Я твердо и крепко убежден, что здесь большинство читателей, подобно Ленетте, будут всплескивать руками над головой и причитать над моим торговым консулом Зибенкэзом и над его ганзейским союзом со всякими торгашами. «Вот шалый человек! Ведь так ты станешь нищим: спустил такие прекрасные вещи!» — Фирмиан каждый раз отвечал ей: «Значит, я должен упасть на колени и выть и, словно еврей, с горя разрывать на себе и без того разорванный сюртук и выдергивать волосы, хотя скорбь часто выщипывает их за одну ночь. Разве недостаточно твоего вытья, разве ты не служишь мне заправской плакальщицей, словно римская praefica?

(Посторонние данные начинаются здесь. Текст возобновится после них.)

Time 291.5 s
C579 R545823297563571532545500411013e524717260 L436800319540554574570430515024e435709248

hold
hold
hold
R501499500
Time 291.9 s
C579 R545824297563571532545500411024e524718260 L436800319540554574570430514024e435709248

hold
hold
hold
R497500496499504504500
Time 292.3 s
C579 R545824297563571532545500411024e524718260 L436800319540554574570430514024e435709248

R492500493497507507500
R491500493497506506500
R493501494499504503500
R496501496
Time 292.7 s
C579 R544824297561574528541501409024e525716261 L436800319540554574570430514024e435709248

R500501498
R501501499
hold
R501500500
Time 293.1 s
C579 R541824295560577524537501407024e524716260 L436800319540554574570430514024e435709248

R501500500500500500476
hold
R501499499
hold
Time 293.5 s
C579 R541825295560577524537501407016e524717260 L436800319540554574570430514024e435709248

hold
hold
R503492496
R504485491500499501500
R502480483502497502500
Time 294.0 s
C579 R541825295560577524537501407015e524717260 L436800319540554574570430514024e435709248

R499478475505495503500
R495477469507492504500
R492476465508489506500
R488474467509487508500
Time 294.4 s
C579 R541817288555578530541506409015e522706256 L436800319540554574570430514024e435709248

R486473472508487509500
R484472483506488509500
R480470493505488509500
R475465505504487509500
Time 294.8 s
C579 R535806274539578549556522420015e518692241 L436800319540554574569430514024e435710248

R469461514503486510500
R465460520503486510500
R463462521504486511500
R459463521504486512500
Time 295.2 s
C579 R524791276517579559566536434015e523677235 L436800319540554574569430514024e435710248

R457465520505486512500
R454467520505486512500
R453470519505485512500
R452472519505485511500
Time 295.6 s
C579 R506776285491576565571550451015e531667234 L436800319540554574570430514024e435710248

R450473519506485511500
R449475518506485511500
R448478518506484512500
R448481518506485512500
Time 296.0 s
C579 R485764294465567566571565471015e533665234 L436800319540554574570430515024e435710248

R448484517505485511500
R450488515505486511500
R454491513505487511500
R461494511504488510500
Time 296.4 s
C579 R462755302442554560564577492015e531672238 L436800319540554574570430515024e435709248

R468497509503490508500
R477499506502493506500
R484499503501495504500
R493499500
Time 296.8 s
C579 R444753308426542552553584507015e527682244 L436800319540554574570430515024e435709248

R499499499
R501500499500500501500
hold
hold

Но я тебе клянусь, жена, так торжественно, словно я стою на свиной щетине:[80] если богу, сотворившему меня столь веселым, угодно, чтобы я расхаживал по всему городу с восемью тысячами дыр в сюртуке, в рваных чулках и в сапогах без подошв, если мне суждено все больше беднеть (тут его глаза невольно увлажнились, и голос дрогнул), то пусть чорт меня заберет и до смерти заколотит кисточкой своего хвоста, если в ответ на все это я не буду петь и смеяться, — а кто вздумает скорбеть обо мне, тому я в лицо скажу, что он глупец. Честное слово! Апостолы и Диоген, и Эпиктет, и Сократ редко имели одежду без дыр и совсем не имели рубашки, — так чего же нашему брату в этот мещанский век сокрушаться о таком пустяке».
Ты прав, мой Фирмиан! Презирай узкое сердце окружающих тебя больших платяных молей и засевших в мебели человекоподобных жучков. А вы, бедняги, читающие теперь эти строки, — сидите ли вы в университетах, или в канцеляриях, или даже в пасторских жилищах, и, быть может, не имеющие не только черной, но и вообще никакой приличной целой шляпы, — возвысьтесь над обабившейся современностью до величия греческих и римских времен, когда благородный человек, словно изваяние Геркулеса, не стыдился пребывать без храма и без одежд; не допускайте лишь, чтобы ваш дух оскудел вместе со средствами, и тогда вы сможете гордо поднять голову к объятому трепетным полярным сиянием небу, на котором, однако, сквозь просветы близкой кровавой бури мерцают вечные звезды!